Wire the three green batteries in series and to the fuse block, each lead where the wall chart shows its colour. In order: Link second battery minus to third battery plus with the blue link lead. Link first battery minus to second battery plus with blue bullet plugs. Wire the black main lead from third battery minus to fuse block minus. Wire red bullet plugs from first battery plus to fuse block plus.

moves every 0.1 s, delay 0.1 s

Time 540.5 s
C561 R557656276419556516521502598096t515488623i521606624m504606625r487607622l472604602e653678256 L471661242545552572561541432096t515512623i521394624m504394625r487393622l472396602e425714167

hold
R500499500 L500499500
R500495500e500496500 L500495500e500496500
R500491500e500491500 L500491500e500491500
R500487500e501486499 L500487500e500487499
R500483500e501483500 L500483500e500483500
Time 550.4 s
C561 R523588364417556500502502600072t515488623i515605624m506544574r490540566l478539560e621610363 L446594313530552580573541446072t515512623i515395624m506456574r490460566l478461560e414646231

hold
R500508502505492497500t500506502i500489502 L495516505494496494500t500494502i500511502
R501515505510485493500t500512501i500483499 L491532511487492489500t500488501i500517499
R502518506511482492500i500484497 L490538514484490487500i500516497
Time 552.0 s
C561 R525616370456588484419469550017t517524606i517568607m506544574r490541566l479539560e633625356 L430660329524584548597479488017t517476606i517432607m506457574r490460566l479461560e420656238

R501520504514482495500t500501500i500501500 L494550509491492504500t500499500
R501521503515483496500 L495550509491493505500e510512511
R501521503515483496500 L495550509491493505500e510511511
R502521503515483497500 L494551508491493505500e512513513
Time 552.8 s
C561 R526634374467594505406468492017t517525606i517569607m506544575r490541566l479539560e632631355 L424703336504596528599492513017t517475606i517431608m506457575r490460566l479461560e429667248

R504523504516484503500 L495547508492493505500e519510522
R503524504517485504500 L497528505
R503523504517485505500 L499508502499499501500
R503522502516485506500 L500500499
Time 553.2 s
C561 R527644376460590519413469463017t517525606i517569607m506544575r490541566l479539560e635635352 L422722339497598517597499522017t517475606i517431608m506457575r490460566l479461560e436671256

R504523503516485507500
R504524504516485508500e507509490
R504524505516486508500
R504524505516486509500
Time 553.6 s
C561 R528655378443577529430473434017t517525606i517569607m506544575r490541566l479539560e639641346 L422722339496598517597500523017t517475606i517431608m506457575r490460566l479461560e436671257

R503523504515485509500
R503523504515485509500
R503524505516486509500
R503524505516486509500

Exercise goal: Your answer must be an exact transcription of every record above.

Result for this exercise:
Wire the three green batteries in series and to the fuse block, each lead where the wall chart shows its colour. In order: Link second battery minus to third battery plus with the blue link lead. Link first battery minus to second battery plus with blue bullet plugs. Wire the black main lead from third battery minus to fuse block minus. Wire red bullet plugs from first battery plus to fuse block plus.

moves every 0.1 s, delay 0.1 s

Time 540.5 s
C561 R557656276419556516521502598096t515488623i521606624m504606625r487607622l472604602e653678256 L471661242545552572561541432096t515512623i521394624m504394625r487393622l472396602e425714167

hold
R500499500 L500499500
R500495500e500496500 L500495500e500496500
R500491500e500491500 L500491500e500491500
R500487500e501486499 L500487500e500487499
R500483500e501483500 L500483500e500483500
Time 550.4 s
C561 R523588364417556500502502600072t515488623i515605624m506544574r490540566l478539560e621610363 L446594313530552580573541446072t515512623i515395624m506456574r490460566l478461560e414646231

hold
R500508502505492497500t500506502i500489502 L495516505494496494500t500494502i500511502
R501515505510485493500t500512501i500483499 L491532511487492489500t500488501i500517499
R502518506511482492500i500484497 L490538514484490487500i500516497
Time 552.0 s
C561 R525616370456588484419469550017t517524606i517568607m506544574r490541566l479539560e633625356 L430660329524584548597479488017t517476606i517432607m506457574r490460566l479461560e420656238

R501520504514482495500t500501500i500501500 L494550509491492504500t500499500
R501521503515483496500 L495550509491493505500e510512511
R501521503515483496500 L495550509491493505500e510511511
R502521503515483497500 L494551508491493505500e512513513
Time 552.8 s
C561 R526634374467594505406468492017t517525606i517569607m506544575r490541566l479539560e632631355 L424703336504596528599492513017t517475606i517431608m506457575r490460566l479461560e429667248

R504523504516484503500 L495547508492493505500e519510522
R503524504517485504500 L497528505
R503523504517485505500 L499508502499499501500
R503522502516485506500 L500500499
Time 553.2 s
C561 R527644376460590519413469463017t517525606i517569607m506544575r490541566l479539560e635635352 L422722339497598517597499522017t517475606i517431608m506457575r490460566l479461560e436671256

R504523503516485507500
R504524504516485508500e507509490
R504524505516486508500
R504524505516486509500
Time 553.6 s
C561 R528655378443577529430473434017t517525606i517569607m506544575r490541566l479539560e639641346 L422722339496598517597500523017t517475606i517431608m506457575r490460566l479461560e436671257

R503523504515485509500
R503523504515485509500
R503524505516486509500
R503524505516486509500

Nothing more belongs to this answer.